A ideação tem por objetivo estimular a produção e o consumo de leite por pessoas em situação de vulnerabilidade alimentar e nutricional. A oficina prosseguirá até sexta-feira (16), sendo realizada no auditório do Edifício Luciano Moreira (prédio da Sefaz), com a participação de representantes de mais sete estados brasileiros, entre eles Minas Gerais, Ceará, Pernambuco, Bahia, Alagoas, Rio Grande do Norte e Paraíba.

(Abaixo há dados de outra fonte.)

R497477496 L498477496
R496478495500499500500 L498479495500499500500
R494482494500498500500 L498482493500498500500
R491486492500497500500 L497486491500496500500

A secretária-adjunta de Segurança Alimentar da Sedes, Lourvidia Caldas, declarou que a oficina tem como objetivo traçar alguns caminhos para a melhoria na execução do programa, nos estados. “No Maranhão, temos o desafio de reduzir a taxa de insegurança alimentar de 60,9% para 20%. Para isso, buscaremos estratégias para avançar no PAA-Leite que, com certeza, irá auxiliar nosso estado a sair dessa situação”, disse.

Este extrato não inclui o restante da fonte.